AI · · · source (github.com)

A GitHub issue filed against IplanRIO's Rio-3.5-Open-397B accuses the city of Rio de Janeiro's headline open model of being a weight-space merge of two existing models rather than an independent training run. The complainant is Nex-AGI, whose own Nex model the issue says was used as one of the inputs alongside Alibaba's Qwen base model.

The team's evidence comes in two flavors. The behavioral test is simple: strip the Rio system prompt and the model identifies itself as "Nex, from Nex-AGI" 79% of the time and as Rio 0% of the time, even reciting Nex-AGI's original backstory verbatim. The numerical claim is stronger: across all 60 layers and every weight tensor, the Rio weights are, by the authors' measurement, "to thousands of standard deviations" the same 0.6/0.4 blend of Nex and Qwen.
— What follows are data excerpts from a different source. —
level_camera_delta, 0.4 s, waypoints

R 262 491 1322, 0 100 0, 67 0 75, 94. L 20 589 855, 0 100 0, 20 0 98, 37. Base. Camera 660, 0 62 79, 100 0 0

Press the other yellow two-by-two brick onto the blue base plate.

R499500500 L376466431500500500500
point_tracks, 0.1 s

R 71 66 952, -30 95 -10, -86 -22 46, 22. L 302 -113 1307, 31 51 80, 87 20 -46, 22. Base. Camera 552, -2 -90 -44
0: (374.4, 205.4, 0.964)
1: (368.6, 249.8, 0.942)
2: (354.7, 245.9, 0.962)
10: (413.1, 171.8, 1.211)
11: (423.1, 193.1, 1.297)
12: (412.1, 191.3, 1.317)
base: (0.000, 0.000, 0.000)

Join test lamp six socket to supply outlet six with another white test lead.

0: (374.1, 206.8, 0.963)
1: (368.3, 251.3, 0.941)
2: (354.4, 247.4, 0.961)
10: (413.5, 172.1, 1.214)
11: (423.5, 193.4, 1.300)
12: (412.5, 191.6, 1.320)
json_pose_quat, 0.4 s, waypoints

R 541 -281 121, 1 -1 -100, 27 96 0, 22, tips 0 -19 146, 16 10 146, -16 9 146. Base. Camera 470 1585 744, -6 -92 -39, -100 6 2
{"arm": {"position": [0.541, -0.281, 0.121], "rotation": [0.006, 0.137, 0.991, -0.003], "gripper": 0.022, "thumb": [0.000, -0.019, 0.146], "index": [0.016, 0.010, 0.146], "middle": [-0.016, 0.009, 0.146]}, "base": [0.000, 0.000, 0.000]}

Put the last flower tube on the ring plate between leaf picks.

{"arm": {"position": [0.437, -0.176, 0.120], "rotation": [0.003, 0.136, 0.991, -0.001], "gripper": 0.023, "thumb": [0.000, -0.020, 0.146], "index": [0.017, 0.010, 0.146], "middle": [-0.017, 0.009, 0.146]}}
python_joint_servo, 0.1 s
Normal post-training fine-tunes, they argue, don't look like clean interpolations of two parents in tensor space.

IplanRIO presented Rio-3.5-Open-397B as a sovereign AI effort, which is the part that makes the dispute matter beyond a credit fight. If the analysis holds, this is not a fine-tune attribution problem but a public-money story about a city procuring an "independent" frontier model that wasn't trained.

Why it matters

If you ship products on open weights, this is the second high-profile provenance claim in months and it argues for treating model identity probes and weight-space fingerprints as part of due diligence, not nice-to-have. For anyone procuring sovereign or national AI: ask what was trained, on what compute, and check for tensor-level overlap with available base models before signing the contract.